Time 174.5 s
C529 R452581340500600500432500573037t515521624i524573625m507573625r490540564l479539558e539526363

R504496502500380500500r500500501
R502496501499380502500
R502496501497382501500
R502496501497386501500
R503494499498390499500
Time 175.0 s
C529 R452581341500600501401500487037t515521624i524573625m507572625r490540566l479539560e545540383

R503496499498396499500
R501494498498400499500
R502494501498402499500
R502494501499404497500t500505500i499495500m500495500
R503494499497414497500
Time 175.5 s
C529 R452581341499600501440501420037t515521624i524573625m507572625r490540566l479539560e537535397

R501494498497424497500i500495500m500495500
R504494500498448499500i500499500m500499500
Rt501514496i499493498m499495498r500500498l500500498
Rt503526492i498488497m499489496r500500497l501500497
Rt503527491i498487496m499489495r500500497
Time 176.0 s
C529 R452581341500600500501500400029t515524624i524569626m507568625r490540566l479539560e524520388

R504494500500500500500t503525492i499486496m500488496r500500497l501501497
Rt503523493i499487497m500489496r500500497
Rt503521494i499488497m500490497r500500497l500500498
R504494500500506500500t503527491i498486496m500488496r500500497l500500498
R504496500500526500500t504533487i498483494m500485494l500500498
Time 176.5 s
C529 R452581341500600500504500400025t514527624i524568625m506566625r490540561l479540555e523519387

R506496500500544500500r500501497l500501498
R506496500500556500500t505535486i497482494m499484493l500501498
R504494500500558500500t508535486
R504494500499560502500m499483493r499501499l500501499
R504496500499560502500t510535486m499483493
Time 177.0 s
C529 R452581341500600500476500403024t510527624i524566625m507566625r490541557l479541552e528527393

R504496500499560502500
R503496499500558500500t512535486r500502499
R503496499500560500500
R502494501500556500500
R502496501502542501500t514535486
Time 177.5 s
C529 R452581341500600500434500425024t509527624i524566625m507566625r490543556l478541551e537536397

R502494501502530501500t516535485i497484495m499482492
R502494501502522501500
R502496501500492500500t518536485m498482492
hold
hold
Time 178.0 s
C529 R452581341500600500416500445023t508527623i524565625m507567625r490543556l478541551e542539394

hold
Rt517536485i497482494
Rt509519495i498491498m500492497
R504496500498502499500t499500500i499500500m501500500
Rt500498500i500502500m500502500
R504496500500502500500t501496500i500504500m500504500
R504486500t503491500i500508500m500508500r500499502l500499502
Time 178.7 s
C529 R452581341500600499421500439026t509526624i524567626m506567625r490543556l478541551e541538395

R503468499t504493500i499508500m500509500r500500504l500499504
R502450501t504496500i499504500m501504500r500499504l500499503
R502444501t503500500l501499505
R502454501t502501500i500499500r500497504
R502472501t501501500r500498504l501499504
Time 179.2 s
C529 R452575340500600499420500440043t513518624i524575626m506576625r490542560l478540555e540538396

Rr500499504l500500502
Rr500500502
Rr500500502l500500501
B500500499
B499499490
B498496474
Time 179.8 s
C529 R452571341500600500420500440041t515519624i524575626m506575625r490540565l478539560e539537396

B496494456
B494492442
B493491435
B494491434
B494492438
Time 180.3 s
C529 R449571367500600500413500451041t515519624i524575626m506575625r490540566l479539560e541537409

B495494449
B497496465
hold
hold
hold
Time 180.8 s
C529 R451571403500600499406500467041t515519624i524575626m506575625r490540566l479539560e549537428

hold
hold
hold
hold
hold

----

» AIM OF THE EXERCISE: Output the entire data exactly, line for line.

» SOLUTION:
Time 174.5 s
C529 R452581340500600500432500573037t515521624i524573625m507573625r490540564l479539558e539526363

R504496502500380500500r500500501
R502496501499380502500
R502496501497382501500
R502496501497386501500
R503494499498390499500
Time 175.0 s
C529 R452581341500600501401500487037t515521624i524573625m507572625r490540566l479539560e545540383

R503496499498396499500
R501494498498400499500
R502494501498402499500
R502494501499404497500t500505500i499495500m500495500
R503494499497414497500
Time 175.5 s
C529 R452581341499600501440501420037t515521624i524573625m507572625r490540566l479539560e537535397

R501494498497424497500i500495500m500495500
R504494500498448499500i500499500m500499500
Rt501514496i499493498m499495498r500500498l500500498
Rt503526492i498488497m499489496r500500497l501500497
Rt503527491i498487496m499489495r500500497
Time 176.0 s
C529 R452581341500600500501500400029t515524624i524569626m507568625r490540566l479539560e524520388

R504494500500500500500t503525492i499486496m500488496r500500497l501501497
Rt503523493i499487497m500489496r500500497
Rt503521494i499488497m500490497r500500497l500500498
R504494500500506500500t503527491i498486496m500488496r500500497l500500498
R504496500500526500500t504533487i498483494m500485494l500500498
Time 176.5 s
C529 R452581341500600500504500400025t514527624i524568625m506566625r490540561l479540555e523519387

R506496500500544500500r500501497l500501498
R506496500500556500500t505535486i497482494m499484493l500501498
R504494500500558500500t508535486
R504494500499560502500m499483493r499501499l500501499
R504496500499560502500t510535486m499483493
Time 177.0 s
C529 R452581341500600500476500403024t510527624i524566625m507566625r490541557l479541552e528527393

R504496500499560502500
R503496499500558500500t512535486r500502499
R503496499500560500500
R502494501500556500500
R502496501502542501500t514535486
Time 177.5 s
C529 R452581341500600500434500425024t509527624i524566625m507566625r490543556l478541551e537536397

R502494501502530501500t516535485i497484495m499482492
R502494501502522501500
R502496501500492500500t518536485m498482492
hold
hold
Time 178.0 s
C529 R452581341500600500416500445023t508527623i524565625m507567625r490543556l478541551e542539394

hold
Rt517536485i497482494
Rt509519495i498491498m500492497
R504496500498502499500t499500500i499500500m501500500
Rt500498500i500502500m500502500
R504496500500502500500t501496500i500504500m500504500
R504486500t503491500i500508500m500508500r500499502l500499502
Time 178.7 s
C529 R452581341500600499421500439026t509526624i524567626m506567625r490543556l478541551e541538395

R503468499t504493500i499508500m500509500r500500504l500499504
R502450501t504496500i499504500m501504500r500499504l500499503
R502444501t503500500l501499505
R502454501t502501500i500499500r500497504
R502472501t501501500r500498504l501499504
Time 179.2 s
C529 R452575340500600499420500440043t513518624i524575626m506576625r490542560l478540555e540538396

Rr500499504l500500502
Rr500500502
Rr500500502l500500501
B500500499
B499499490
B498496474
Time 179.8 s
C529 R452571341500600500420500440041t515519624i524575626m506575625r490540565l478539560e539537396

B496494456
B494492442
B493491435
B494491434
B494492438
Time 180.3 s
C529 R449571367500600500413500451041t515519624i524575626m506575625r490540566l479539560e541537409

B495494449
B497496465
hold
hold
hold
Time 180.8 s
C529 R451571403500600499406500467041t515519624i524575626m506575625r490540566l479539560e549537428

hold
hold
hold
hold
hold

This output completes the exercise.